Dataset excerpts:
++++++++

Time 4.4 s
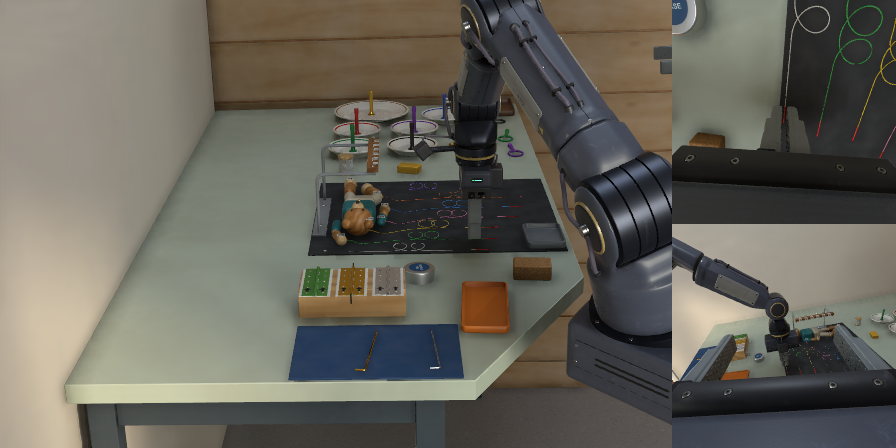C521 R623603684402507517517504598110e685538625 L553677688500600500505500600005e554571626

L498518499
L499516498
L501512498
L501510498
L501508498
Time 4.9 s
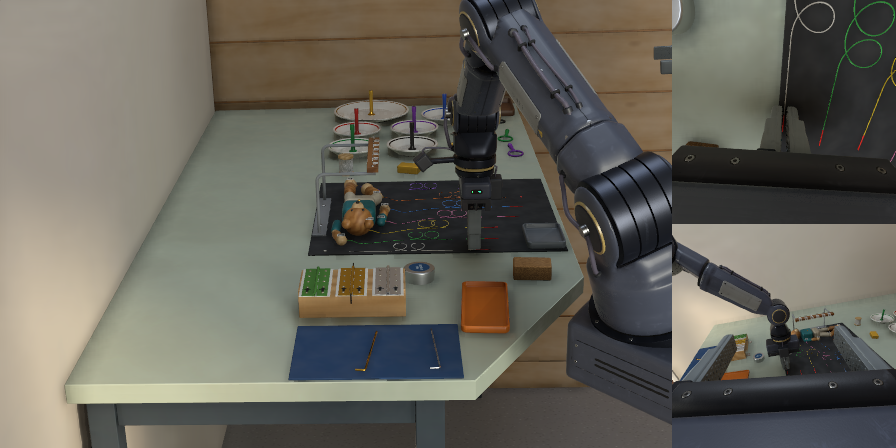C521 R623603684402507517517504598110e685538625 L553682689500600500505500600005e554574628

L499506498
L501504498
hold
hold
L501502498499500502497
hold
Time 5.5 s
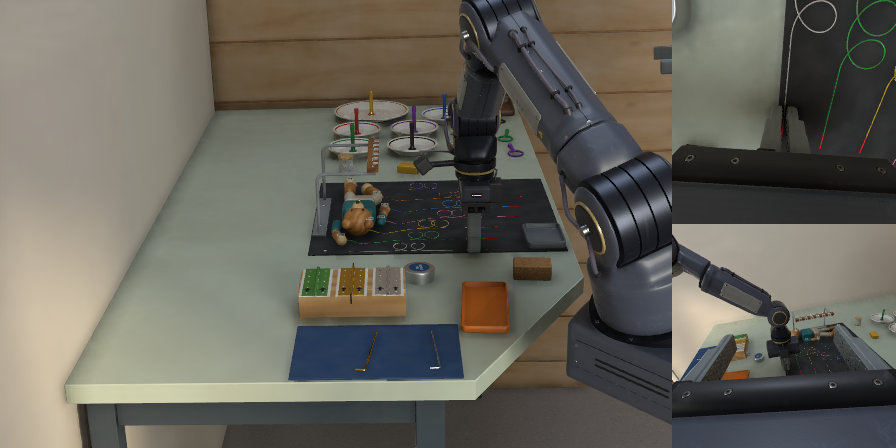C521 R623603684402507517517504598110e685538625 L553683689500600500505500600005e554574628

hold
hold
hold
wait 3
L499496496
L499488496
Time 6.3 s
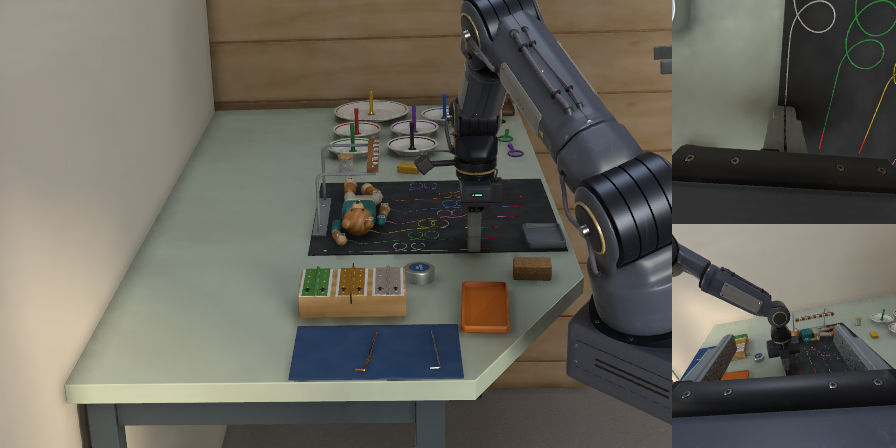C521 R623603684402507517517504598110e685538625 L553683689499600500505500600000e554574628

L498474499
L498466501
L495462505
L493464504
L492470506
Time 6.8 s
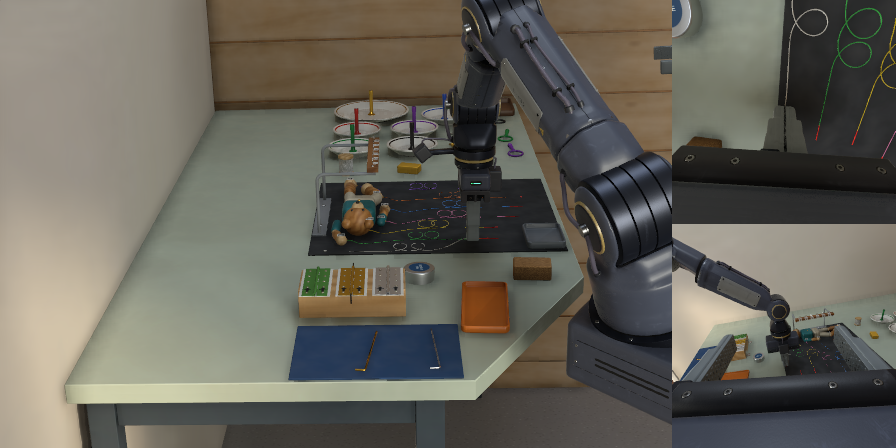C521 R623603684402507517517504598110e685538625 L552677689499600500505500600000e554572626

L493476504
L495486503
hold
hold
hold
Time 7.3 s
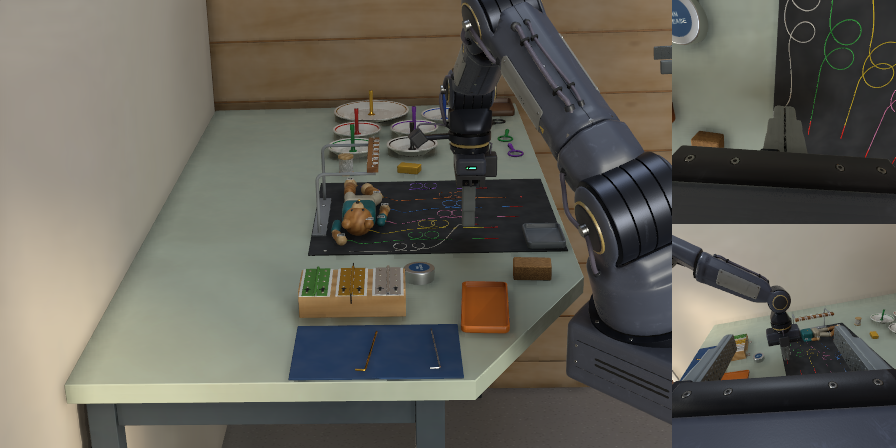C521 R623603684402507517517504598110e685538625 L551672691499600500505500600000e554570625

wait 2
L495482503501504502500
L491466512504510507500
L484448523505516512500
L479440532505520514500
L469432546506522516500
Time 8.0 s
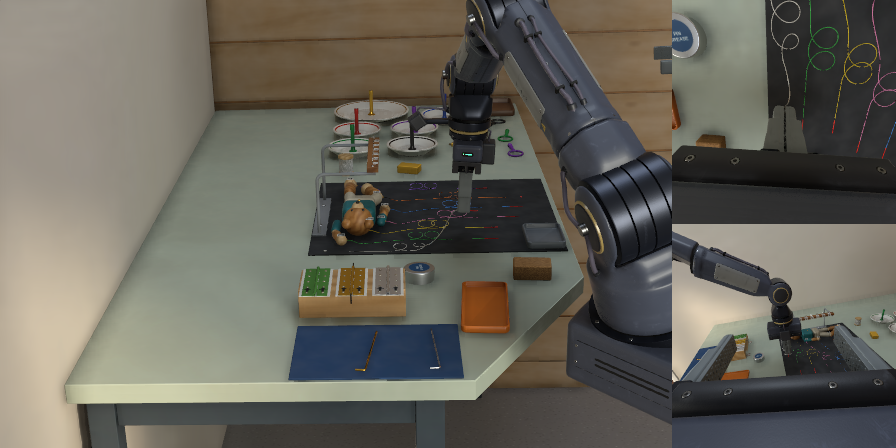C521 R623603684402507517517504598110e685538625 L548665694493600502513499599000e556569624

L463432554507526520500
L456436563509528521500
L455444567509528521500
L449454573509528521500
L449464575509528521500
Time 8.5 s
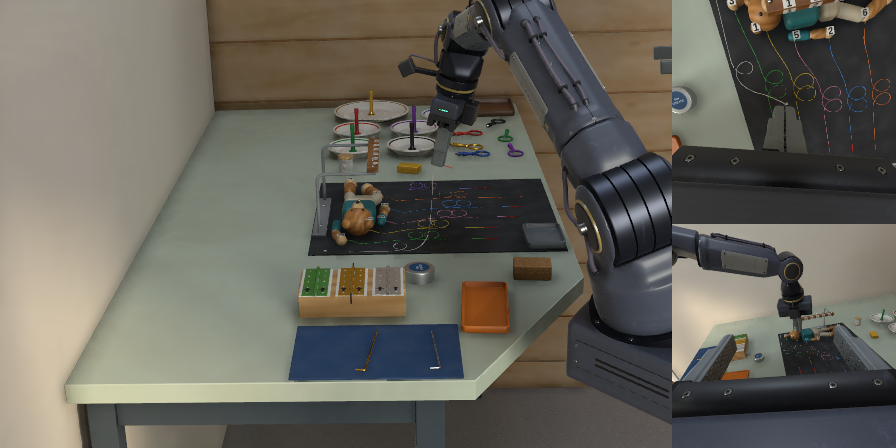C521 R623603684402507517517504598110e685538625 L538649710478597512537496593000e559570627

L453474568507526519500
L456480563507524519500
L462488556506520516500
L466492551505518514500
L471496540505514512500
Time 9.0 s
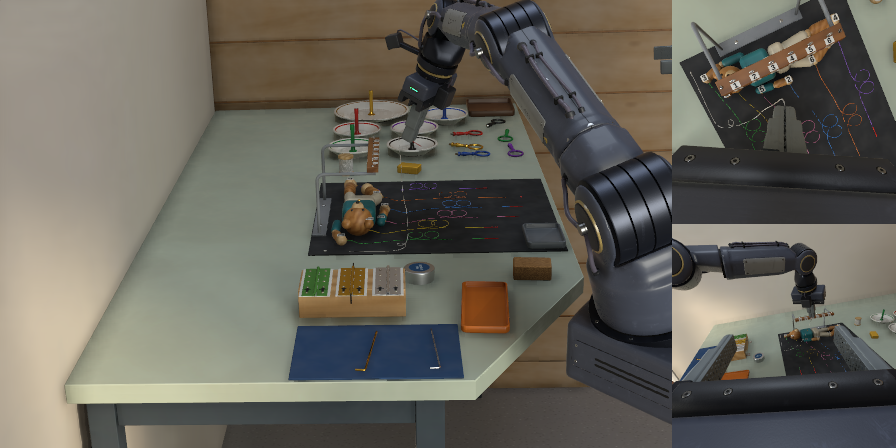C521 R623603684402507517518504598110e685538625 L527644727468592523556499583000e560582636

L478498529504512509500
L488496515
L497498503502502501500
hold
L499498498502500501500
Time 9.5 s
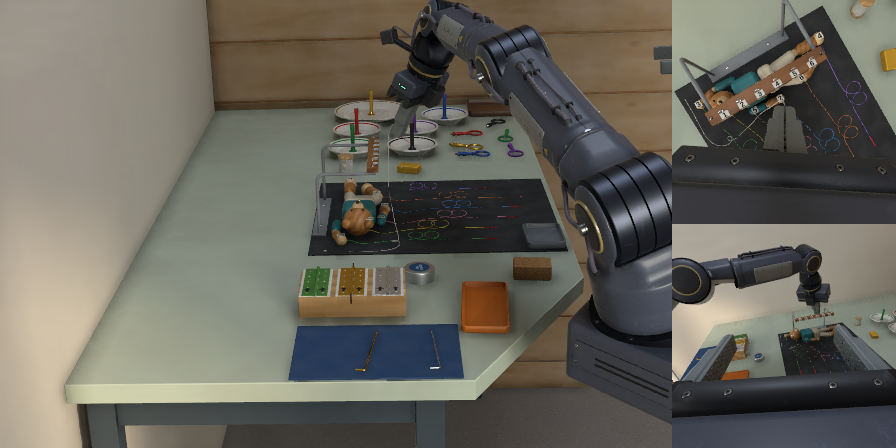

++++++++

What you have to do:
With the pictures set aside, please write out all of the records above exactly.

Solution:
Time 4.4 s
C521 R623603684402507517517504598110e685538625 L553677688500600500505500600005e554571626

L498518499
L499516498
L501512498
L501510498
L501508498
Time 4.9 s
C521 R623603684402507517517504598110e685538625 L553682689500600500505500600005e554574628

L499506498
L501504498
hold
hold
L501502498499500502497
hold
Time 5.5 s
C521 R623603684402507517517504598110e685538625 L553683689500600500505500600005e554574628

hold
hold
hold
wait 3
L499496496
L499488496
Time 6.3 s
C521 R623603684402507517517504598110e685538625 L553683689499600500505500600000e554574628

L498474499
L498466501
L495462505
L493464504
L492470506
Time 6.8 s
C521 R623603684402507517517504598110e685538625 L552677689499600500505500600000e554572626

L493476504
L495486503
hold
hold
hold
Time 7.3 s
C521 R623603684402507517517504598110e685538625 L551672691499600500505500600000e554570625

wait 2
L495482503501504502500
L491466512504510507500
L484448523505516512500
L479440532505520514500
L469432546506522516500
Time 8.0 s
C521 R623603684402507517517504598110e685538625 L548665694493600502513499599000e556569624

L463432554507526520500
L456436563509528521500
L455444567509528521500
L449454573509528521500
L449464575509528521500
Time 8.5 s
C521 R623603684402507517517504598110e685538625 L538649710478597512537496593000e559570627

L453474568507526519500
L456480563507524519500
L462488556506520516500
L466492551505518514500
L471496540505514512500
Time 9.0 s
C521 R623603684402507517518504598110e685538625 L527644727468592523556499583000e560582636

L478498529504512509500
L488496515
L497498503502502501500
hold
L499498498502500501500
Time 9.5 s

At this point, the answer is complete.